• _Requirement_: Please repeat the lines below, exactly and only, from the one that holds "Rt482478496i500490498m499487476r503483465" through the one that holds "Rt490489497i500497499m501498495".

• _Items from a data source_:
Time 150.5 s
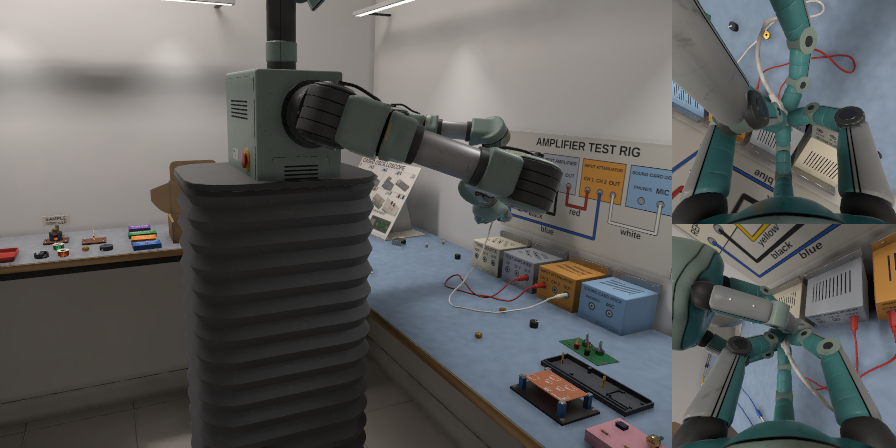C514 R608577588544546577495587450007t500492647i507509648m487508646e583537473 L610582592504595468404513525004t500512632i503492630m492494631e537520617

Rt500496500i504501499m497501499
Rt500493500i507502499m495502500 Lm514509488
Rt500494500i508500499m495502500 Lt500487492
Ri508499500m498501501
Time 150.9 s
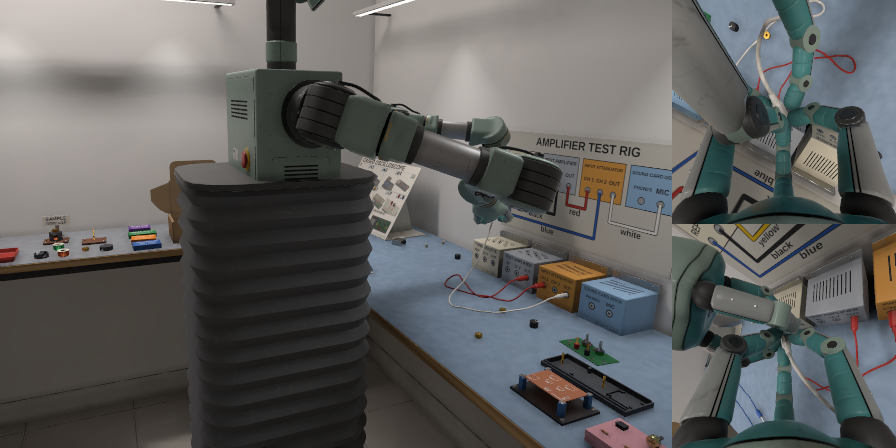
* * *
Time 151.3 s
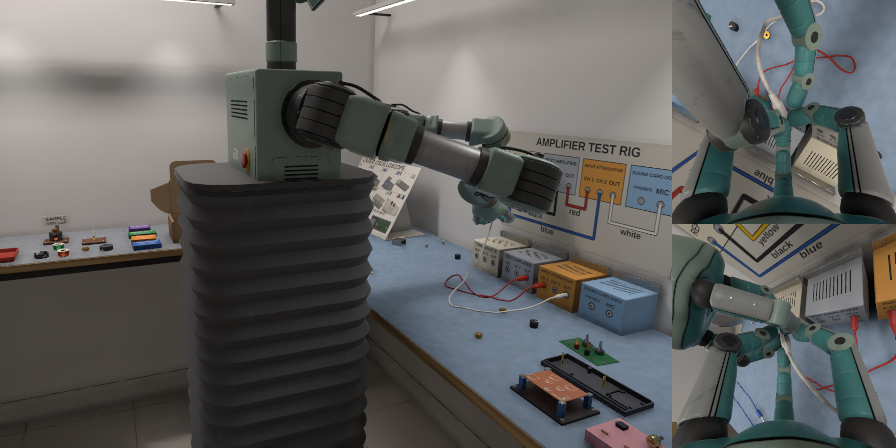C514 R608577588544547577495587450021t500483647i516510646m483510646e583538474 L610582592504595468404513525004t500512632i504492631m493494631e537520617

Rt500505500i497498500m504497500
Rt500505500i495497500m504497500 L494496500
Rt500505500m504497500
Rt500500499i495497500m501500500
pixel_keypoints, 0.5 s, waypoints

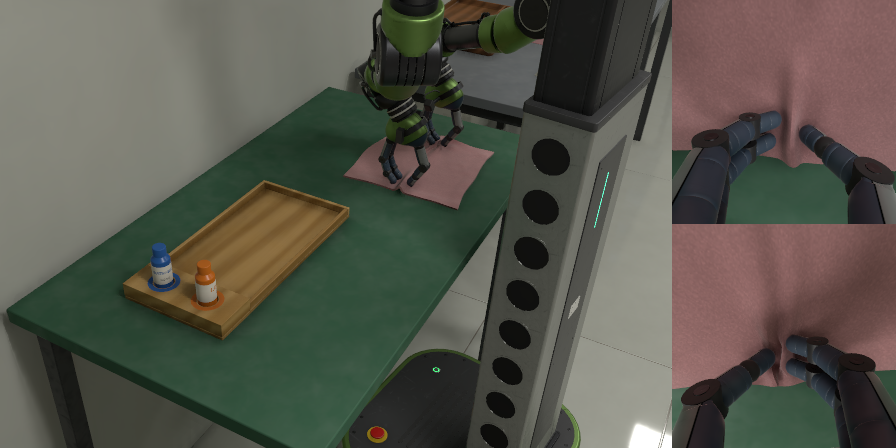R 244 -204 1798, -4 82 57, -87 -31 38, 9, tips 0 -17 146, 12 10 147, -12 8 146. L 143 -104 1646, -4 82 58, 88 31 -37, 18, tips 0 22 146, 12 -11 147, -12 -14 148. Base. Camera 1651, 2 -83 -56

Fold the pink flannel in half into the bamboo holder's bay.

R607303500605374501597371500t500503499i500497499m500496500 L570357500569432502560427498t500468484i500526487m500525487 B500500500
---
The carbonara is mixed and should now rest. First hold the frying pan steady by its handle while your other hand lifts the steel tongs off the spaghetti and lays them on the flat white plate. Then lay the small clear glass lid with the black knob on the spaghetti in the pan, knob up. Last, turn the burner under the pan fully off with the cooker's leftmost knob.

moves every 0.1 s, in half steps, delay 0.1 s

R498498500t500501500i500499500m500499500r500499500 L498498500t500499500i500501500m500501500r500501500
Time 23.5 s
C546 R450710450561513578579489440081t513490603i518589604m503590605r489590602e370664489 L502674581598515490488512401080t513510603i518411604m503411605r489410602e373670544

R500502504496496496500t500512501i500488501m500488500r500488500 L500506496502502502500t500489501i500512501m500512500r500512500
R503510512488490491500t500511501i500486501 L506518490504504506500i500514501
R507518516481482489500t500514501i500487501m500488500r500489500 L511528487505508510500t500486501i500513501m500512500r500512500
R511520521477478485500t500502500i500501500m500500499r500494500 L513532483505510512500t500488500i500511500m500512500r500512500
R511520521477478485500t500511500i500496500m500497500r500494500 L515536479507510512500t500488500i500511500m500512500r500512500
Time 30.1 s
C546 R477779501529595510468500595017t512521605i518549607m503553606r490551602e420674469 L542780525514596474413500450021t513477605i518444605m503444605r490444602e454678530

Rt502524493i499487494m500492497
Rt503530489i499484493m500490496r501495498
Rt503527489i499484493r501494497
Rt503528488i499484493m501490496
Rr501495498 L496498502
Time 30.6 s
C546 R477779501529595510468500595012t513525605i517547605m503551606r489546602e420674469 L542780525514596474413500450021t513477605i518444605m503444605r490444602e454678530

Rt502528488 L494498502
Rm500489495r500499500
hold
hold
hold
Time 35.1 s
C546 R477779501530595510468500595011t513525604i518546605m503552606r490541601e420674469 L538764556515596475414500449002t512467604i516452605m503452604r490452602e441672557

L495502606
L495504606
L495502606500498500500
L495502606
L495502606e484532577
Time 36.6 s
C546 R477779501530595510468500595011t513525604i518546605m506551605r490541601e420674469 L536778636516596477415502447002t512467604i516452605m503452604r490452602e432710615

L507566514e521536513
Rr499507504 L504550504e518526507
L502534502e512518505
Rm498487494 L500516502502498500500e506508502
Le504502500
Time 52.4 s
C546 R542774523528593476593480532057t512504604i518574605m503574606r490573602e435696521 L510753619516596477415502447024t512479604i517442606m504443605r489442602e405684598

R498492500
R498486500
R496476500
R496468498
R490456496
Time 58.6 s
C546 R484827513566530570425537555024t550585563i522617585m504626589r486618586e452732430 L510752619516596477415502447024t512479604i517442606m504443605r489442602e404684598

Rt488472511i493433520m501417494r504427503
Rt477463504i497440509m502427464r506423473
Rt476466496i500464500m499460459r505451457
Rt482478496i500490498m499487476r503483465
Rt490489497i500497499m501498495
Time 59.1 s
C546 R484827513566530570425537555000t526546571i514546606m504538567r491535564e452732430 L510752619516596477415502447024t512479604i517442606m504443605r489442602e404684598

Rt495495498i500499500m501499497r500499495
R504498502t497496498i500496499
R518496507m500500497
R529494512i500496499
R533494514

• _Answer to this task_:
Rt482478496i500490498m499487476r503483465
Rt490489497i500497499m501498495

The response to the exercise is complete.